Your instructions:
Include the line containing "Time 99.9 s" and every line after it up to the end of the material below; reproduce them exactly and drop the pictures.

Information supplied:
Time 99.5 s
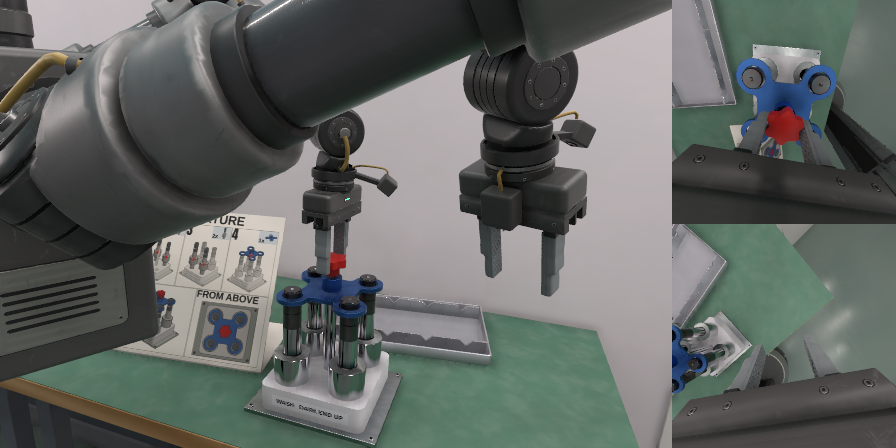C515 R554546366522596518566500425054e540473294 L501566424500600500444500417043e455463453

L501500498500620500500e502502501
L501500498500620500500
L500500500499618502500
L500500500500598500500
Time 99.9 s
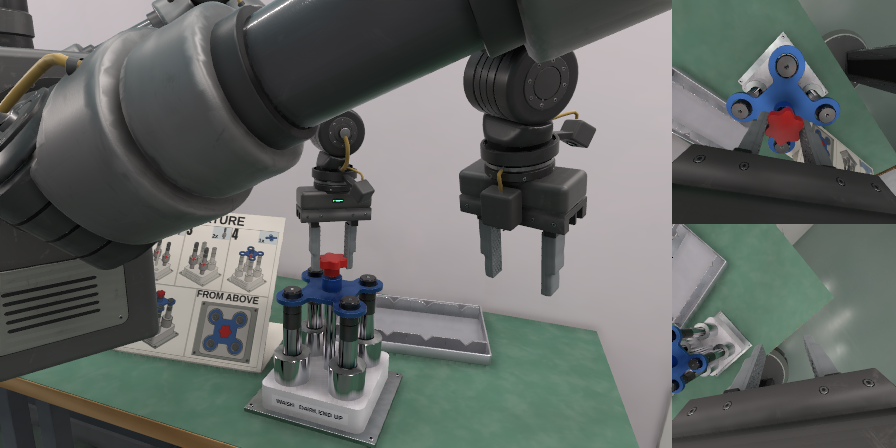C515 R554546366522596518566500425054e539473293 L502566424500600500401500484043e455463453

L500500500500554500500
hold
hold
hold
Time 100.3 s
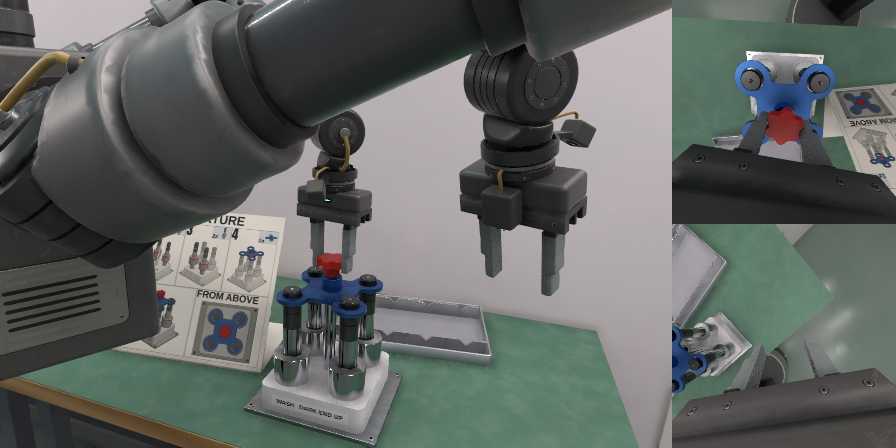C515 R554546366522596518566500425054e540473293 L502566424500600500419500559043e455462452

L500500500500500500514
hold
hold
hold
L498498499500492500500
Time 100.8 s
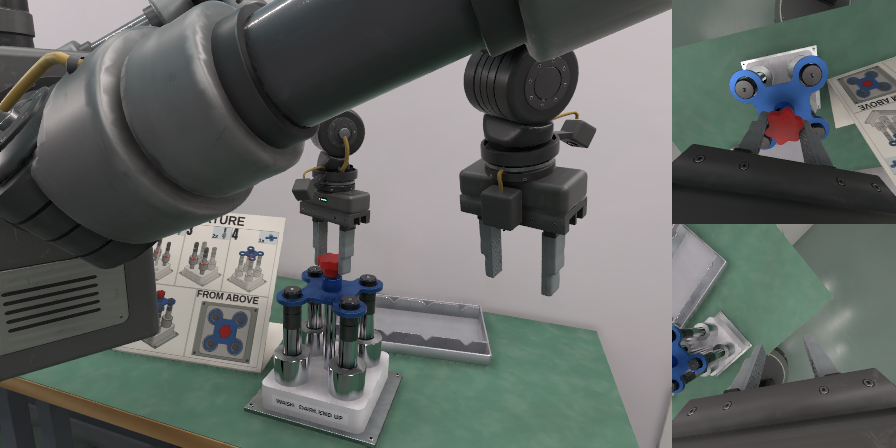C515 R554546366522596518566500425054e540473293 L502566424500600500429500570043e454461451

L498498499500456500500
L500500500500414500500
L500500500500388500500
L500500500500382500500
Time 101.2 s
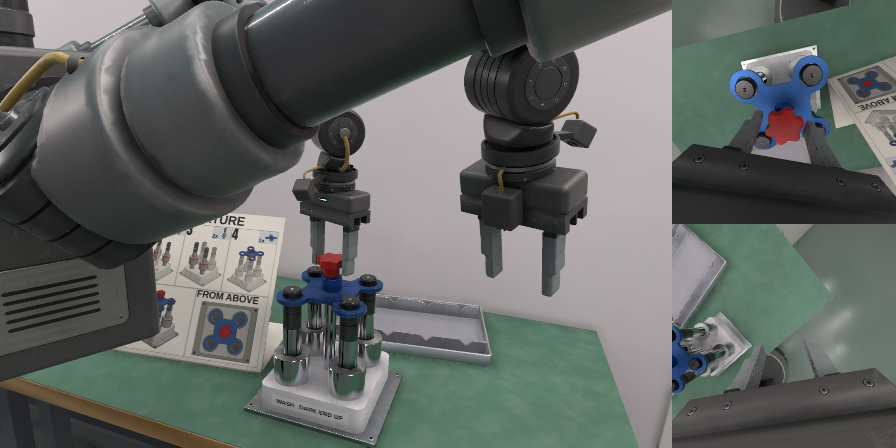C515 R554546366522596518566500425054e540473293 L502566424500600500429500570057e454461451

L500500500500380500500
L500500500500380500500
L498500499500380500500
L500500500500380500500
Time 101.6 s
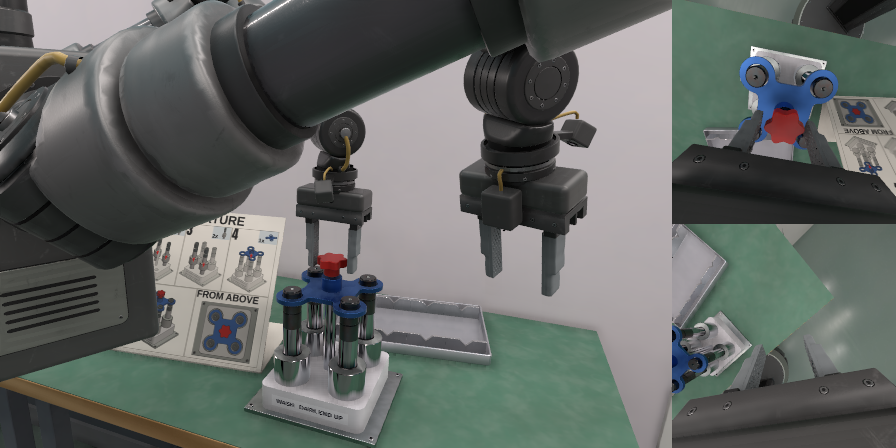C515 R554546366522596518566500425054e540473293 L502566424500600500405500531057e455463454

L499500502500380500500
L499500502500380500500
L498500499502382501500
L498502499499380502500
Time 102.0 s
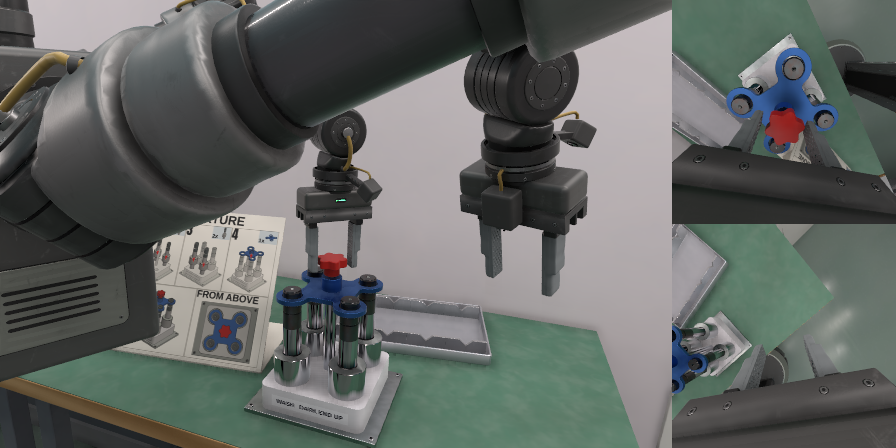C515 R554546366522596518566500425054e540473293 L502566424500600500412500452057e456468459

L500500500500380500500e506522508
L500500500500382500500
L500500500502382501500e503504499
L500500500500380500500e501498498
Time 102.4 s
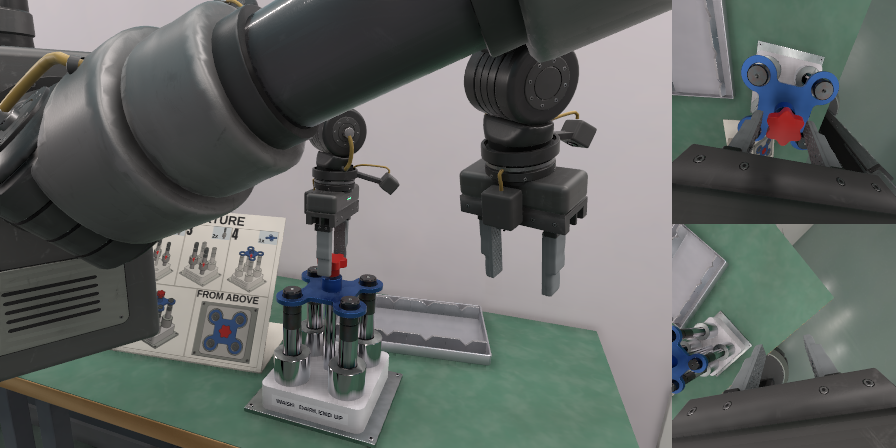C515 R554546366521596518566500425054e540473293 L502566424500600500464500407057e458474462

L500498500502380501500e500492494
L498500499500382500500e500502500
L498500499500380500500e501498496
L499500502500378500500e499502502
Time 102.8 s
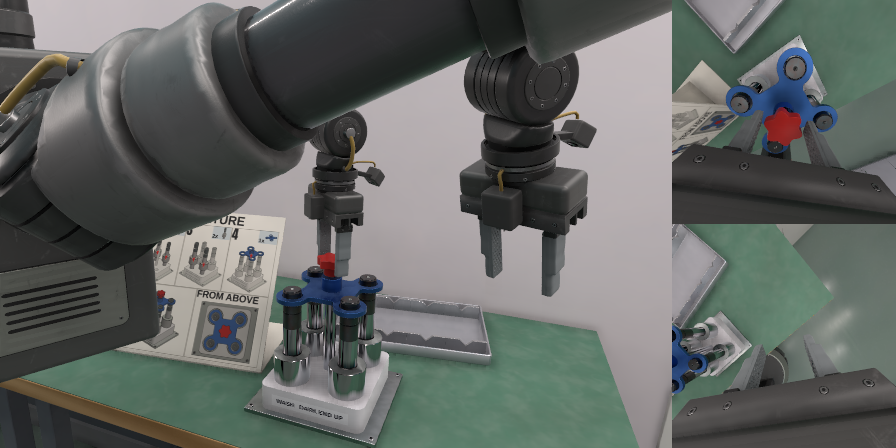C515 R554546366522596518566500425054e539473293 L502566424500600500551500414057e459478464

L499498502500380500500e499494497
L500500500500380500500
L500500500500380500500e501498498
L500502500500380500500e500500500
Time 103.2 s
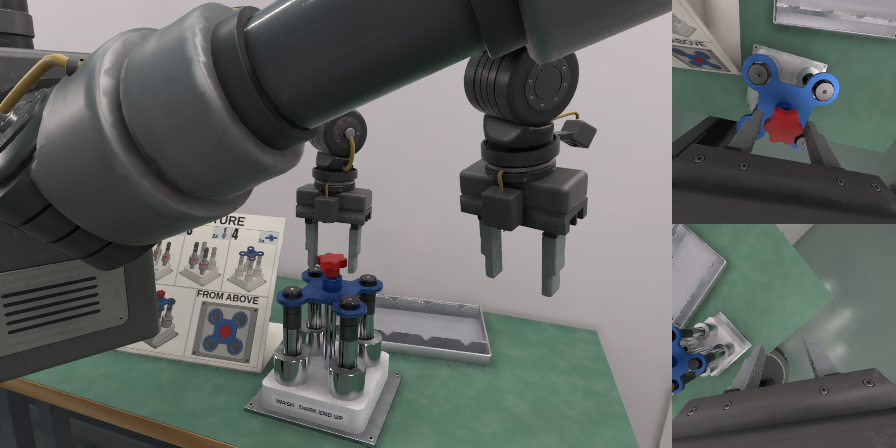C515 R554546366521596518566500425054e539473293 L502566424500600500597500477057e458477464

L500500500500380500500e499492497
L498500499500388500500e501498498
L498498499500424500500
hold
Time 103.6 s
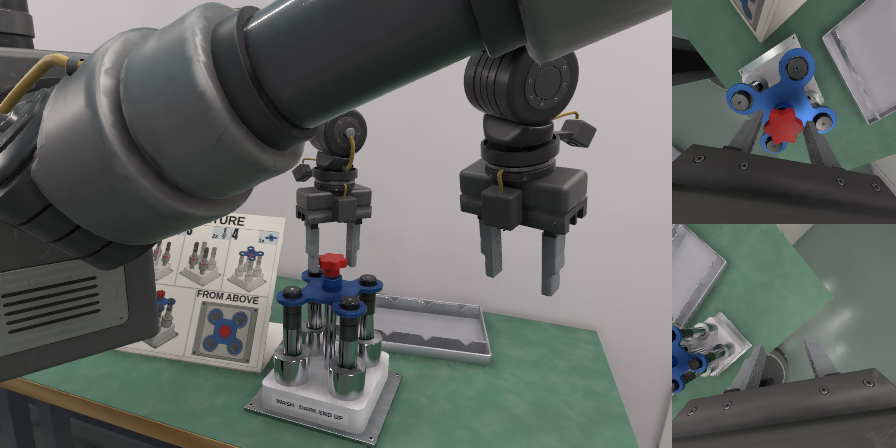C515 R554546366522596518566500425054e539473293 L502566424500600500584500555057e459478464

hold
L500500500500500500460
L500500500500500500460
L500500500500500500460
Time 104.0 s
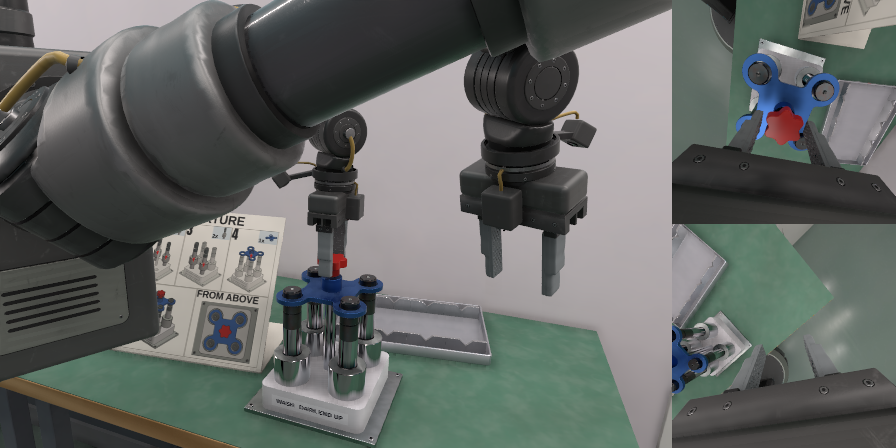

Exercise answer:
Time 99.9 s
C515 R554546366522596518566500425054e539473293 L502566424500600500401500484043e455463453

L500500500500554500500
hold
hold
hold
Time 100.3 s
C515 R554546366522596518566500425054e540473293 L502566424500600500419500559043e455462452

L500500500500500500514
hold
hold
hold
L498498499500492500500
Time 100.8 s
C515 R554546366522596518566500425054e540473293 L502566424500600500429500570043e454461451

L498498499500456500500
L500500500500414500500
L500500500500388500500
L500500500500382500500
Time 101.2 s
C515 R554546366522596518566500425054e540473293 L502566424500600500429500570057e454461451

L500500500500380500500
L500500500500380500500
L498500499500380500500
L500500500500380500500
Time 101.6 s
C515 R554546366522596518566500425054e540473293 L502566424500600500405500531057e455463454

L499500502500380500500
L499500502500380500500
L498500499502382501500
L498502499499380502500
Time 102.0 s
C515 R554546366522596518566500425054e540473293 L502566424500600500412500452057e456468459

L500500500500380500500e506522508
L500500500500382500500
L500500500502382501500e503504499
L500500500500380500500e501498498
Time 102.4 s
C515 R554546366521596518566500425054e540473293 L502566424500600500464500407057e458474462

L500498500502380501500e500492494
L498500499500382500500e500502500
L498500499500380500500e501498496
L499500502500378500500e499502502
Time 102.8 s
C515 R554546366522596518566500425054e539473293 L502566424500600500551500414057e459478464

L499498502500380500500e499494497
L500500500500380500500
L500500500500380500500e501498498
L500502500500380500500e500500500
Time 103.2 s
C515 R554546366521596518566500425054e539473293 L502566424500600500597500477057e458477464

L500500500500380500500e499492497
L498500499500388500500e501498498
L498498499500424500500
hold
Time 103.6 s
C515 R554546366522596518566500425054e539473293 L502566424500600500584500555057e459478464

hold
L500500500500500500460
L500500500500500500460
L500500500500500500460
Time 104.0 s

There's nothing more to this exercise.